Towards the end of the 20th century, cultural pessimism surfaced in a prominent way. The very title of Jacques Barzun's From Dawn to Decadence: 500 Years of Western Cultural Life, 1500 to the Present (2000) challenges the reader to be hopeful. On Matthew Arnold, a major cultural critic of the Victorian era, Barzun writes

According to Arnold, the behaviour of the English social classes was touched neither by spiritual nor by intellectual forces; the upper orders were barbarians, the middle classes philistines. (op. cit. p.573)

The end of the millennium saw in the United States concerns rather specific to the conservative view on the culture wars and university education.

Western Europe, on the other hand, struggled towards self-definition in the face of limiting demography, and postmodernism as at least journalistically predominant—the difference primarily lying in the political prominence of the issues.

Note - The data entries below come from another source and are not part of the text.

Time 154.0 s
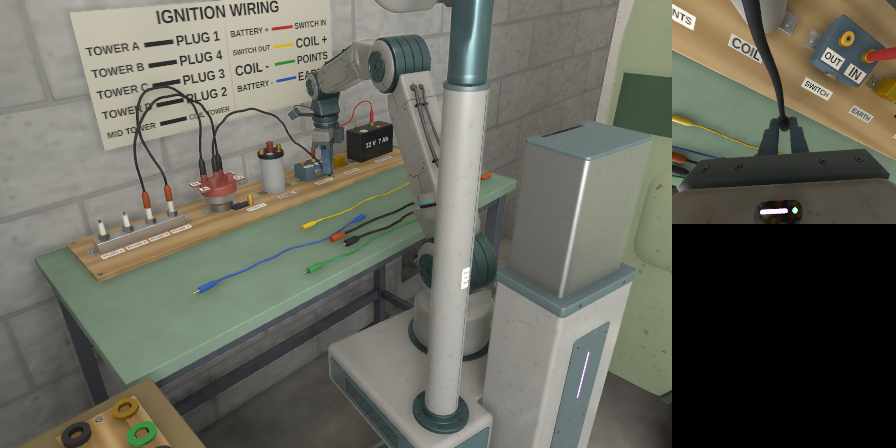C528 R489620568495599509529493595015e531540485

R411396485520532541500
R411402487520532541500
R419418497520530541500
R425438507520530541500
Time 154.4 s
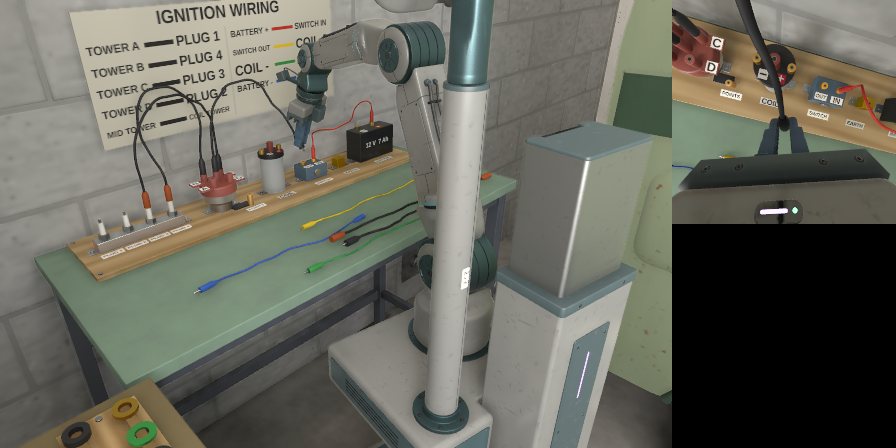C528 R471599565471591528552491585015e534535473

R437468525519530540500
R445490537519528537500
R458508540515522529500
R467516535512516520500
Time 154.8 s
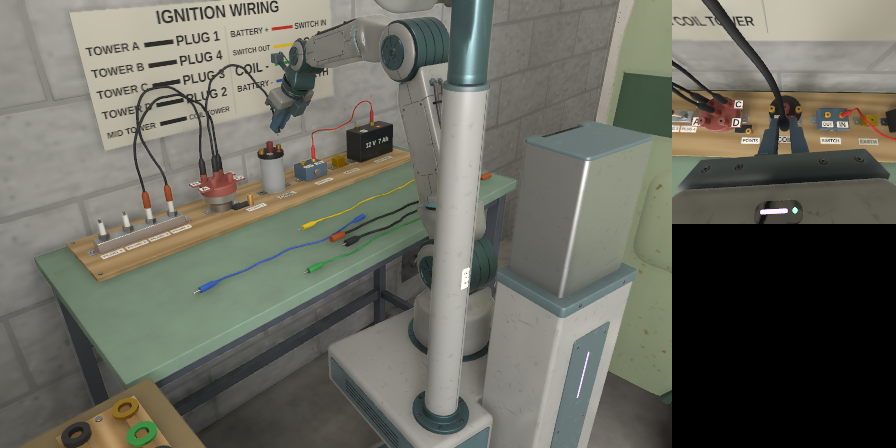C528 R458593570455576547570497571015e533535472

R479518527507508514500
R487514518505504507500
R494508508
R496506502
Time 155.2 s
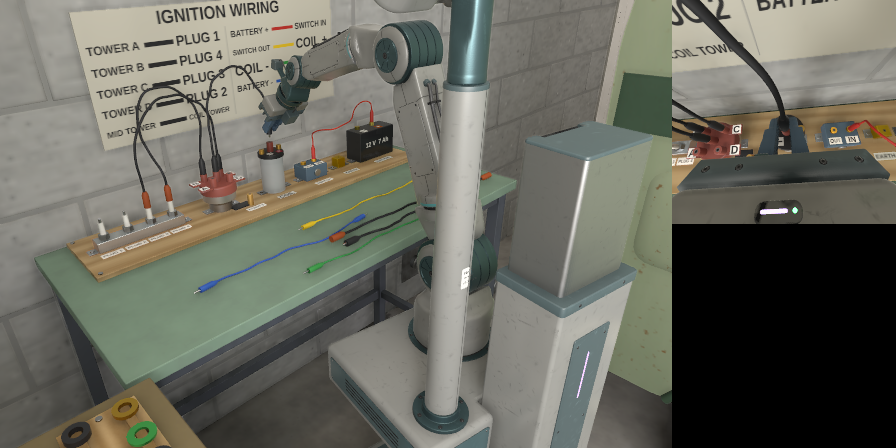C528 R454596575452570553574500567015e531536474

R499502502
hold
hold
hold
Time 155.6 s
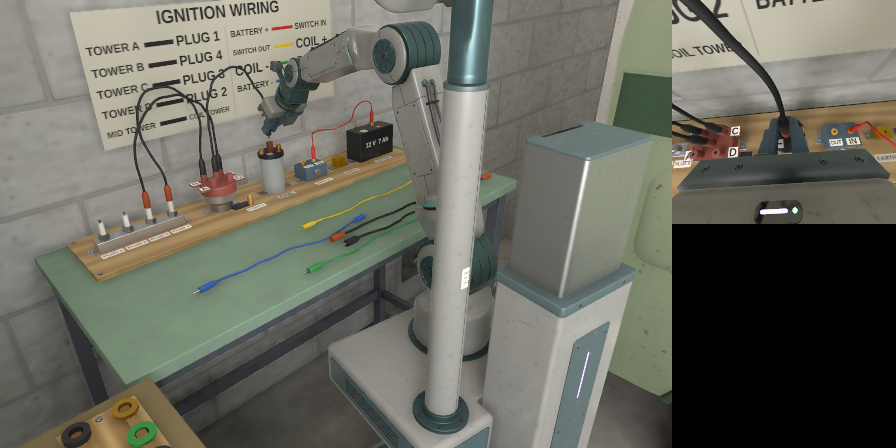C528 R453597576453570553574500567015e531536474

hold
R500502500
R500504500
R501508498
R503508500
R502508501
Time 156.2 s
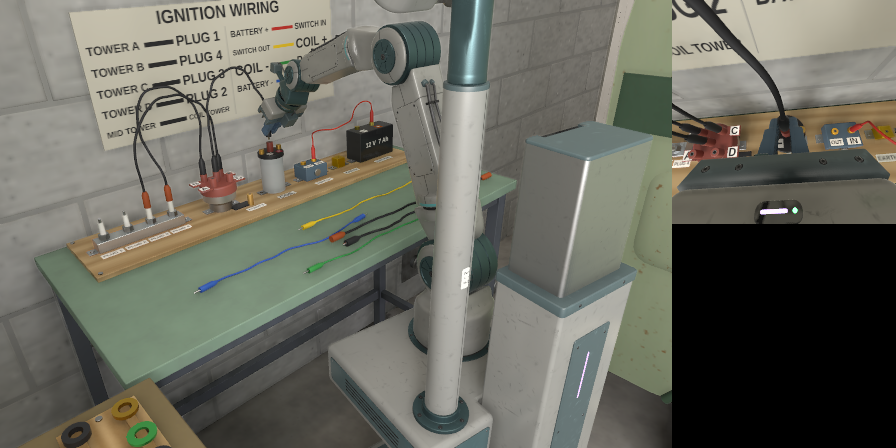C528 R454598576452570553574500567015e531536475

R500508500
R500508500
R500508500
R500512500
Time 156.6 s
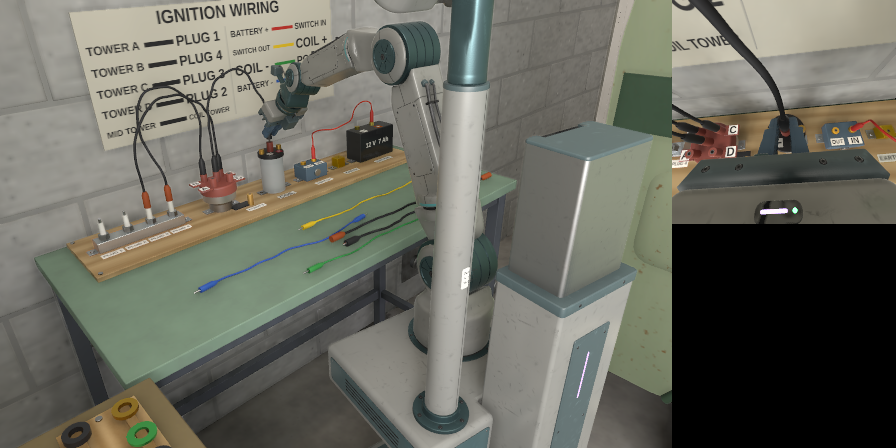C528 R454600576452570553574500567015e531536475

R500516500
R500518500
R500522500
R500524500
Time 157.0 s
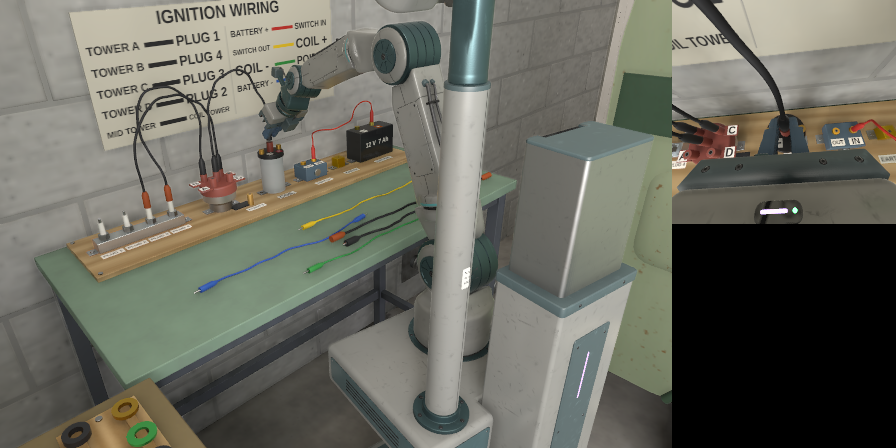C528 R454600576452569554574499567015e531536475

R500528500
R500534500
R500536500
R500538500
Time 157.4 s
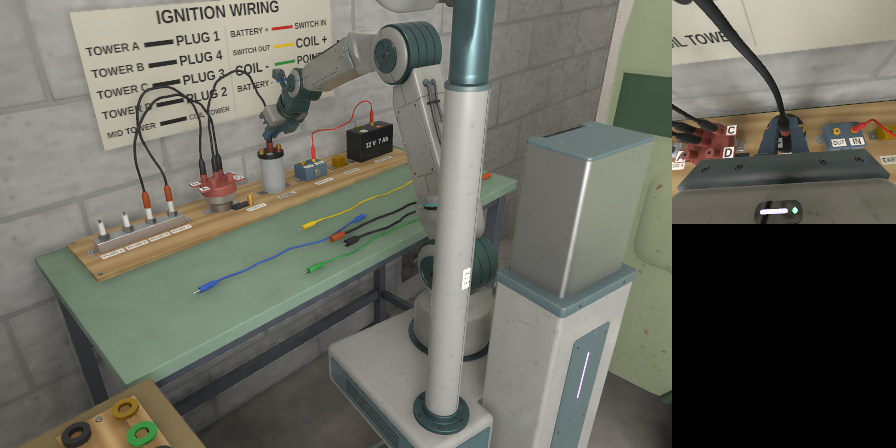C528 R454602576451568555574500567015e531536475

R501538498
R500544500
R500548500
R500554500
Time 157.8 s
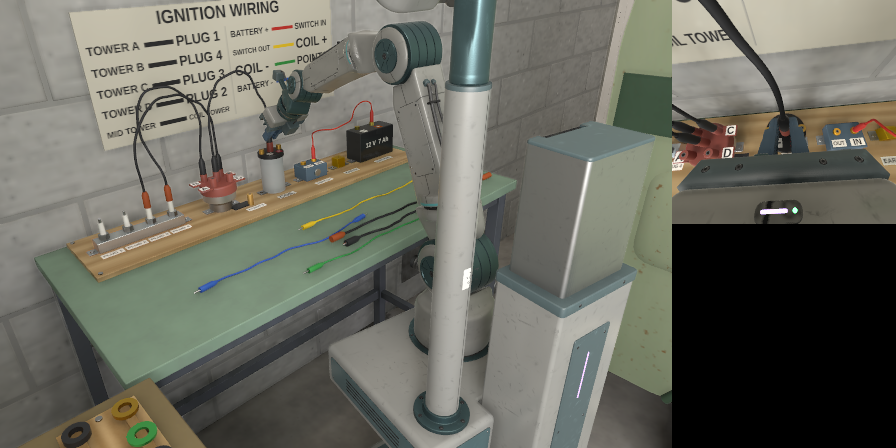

It has been significant presence in the general outlook of many historical cultures: things are "going to the dogs", the Golden age is in the past, and the current generation is fit only for dumbing down and cultural careerism. Some significant formulations have gone beyond this, proposing a universally-applicable cyclic model of history—notably in the writings of Giambattista Vico.

The pessimistic element was available in Schopenhauer's philosophy and Matthew Arnold's cultural criticism. The tide of Whiggish optimism (exemplified by Macaulay) receded somewhat in the middle of the reign of Queen Victoria.